At least two banks had been broken into, while businesses ranging from supermarkets to small electronics and clothing stores were reduced to ashes or ransacked by looters.

“When we came we found the whole premise burnt down,” said Raphael Omondi, 36, owner of a print shop, adding that he had lost machines worth $150,000.

“There were guys stealing, and after stealing they set the whole premises on fire... If this is what protest is, it is not worth it.”

“They looted everything... I do not know where to start,” said Maureen Chepkemoi, 32, owner of a perfume store.

“To protest is not bad but why are you coming to protest inside my shop? It is wicked,” she added.

Several business owners told AFP that looting had started in the afternoon after the government ordered TV and radio stations to stop broadcasting live images of the protests.

Amnesty International’s Kenya director Irungu Houghton said the death toll had risen to 16.

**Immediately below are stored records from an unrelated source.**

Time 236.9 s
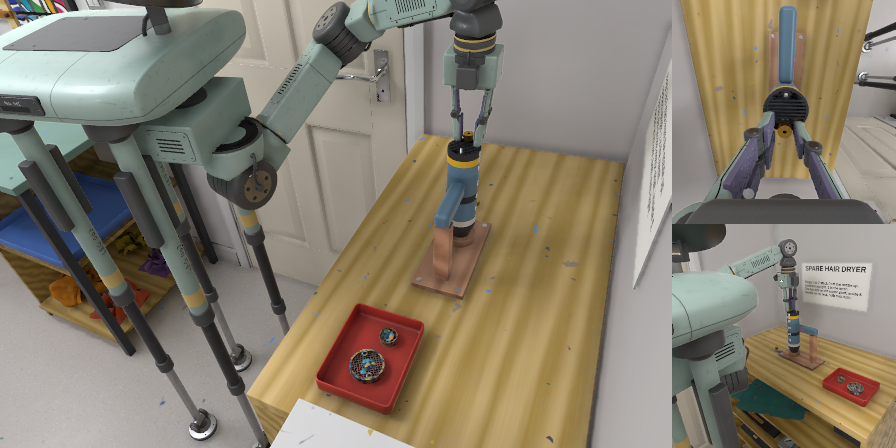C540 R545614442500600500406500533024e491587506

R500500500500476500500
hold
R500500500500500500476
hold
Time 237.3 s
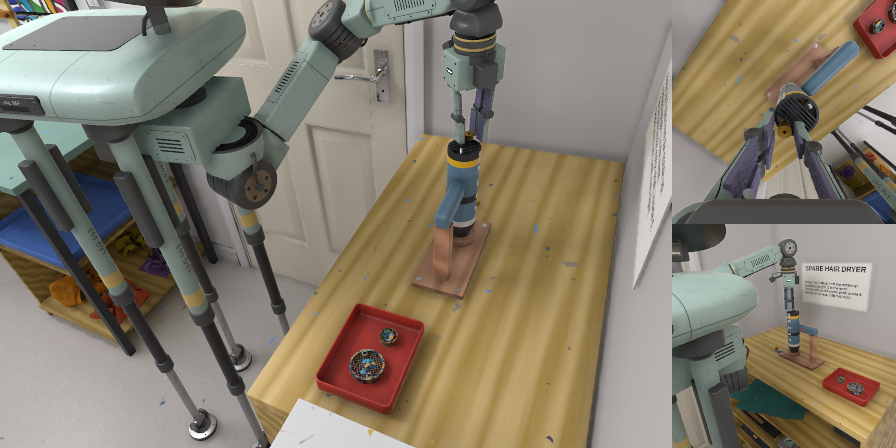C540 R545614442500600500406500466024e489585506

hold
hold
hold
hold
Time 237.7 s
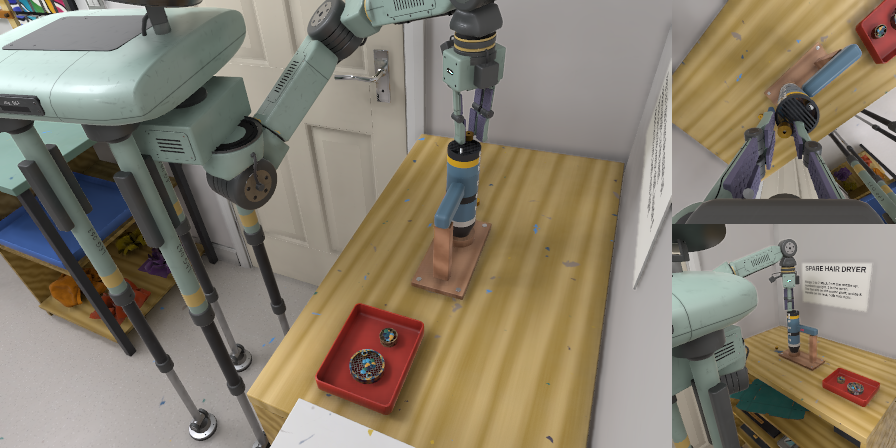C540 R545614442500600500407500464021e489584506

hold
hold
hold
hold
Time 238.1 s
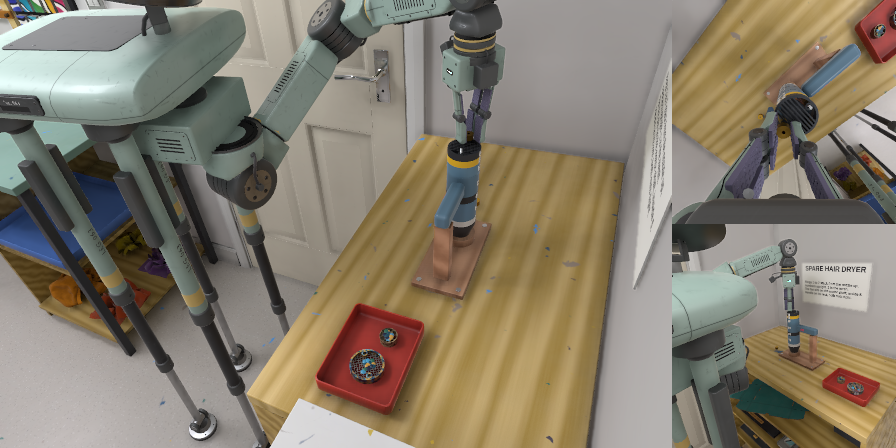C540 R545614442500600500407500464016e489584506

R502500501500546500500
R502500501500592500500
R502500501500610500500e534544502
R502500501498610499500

Rights group Vocal Africa, which was documenting the deaths and helping affected families at a Nairobi morgue, said at least four bodies had been brought there so far.

“All of them had signs of gunshots, so we suspect they all died of gunshot wounds,” its head Hussein Khalid told AFP.

“We condemn this excessive use of force,” he said. “We believe that the police could have handled themselves with restraint.”

“You come out to protest police killings, and they kill even more.”

A coalition of rights groups had earlier said at least 400 people were wounded, with 83 in serious condition in hospital. It recorded protests in 23 counties around Kenya.

Emergency responders reported multiple gunshot wounds, and there were unconfirmed local media reports that police had opened fire on protesters, particularly in towns outside the capital.

There is deep resentment against President William Ruto, who came to power in 2022 promising rapid economic progress.

Many are disillusioned by continued economic stagnation, corruption and high taxes, as well as police brutality after a teacher was killed in custody earlier this month.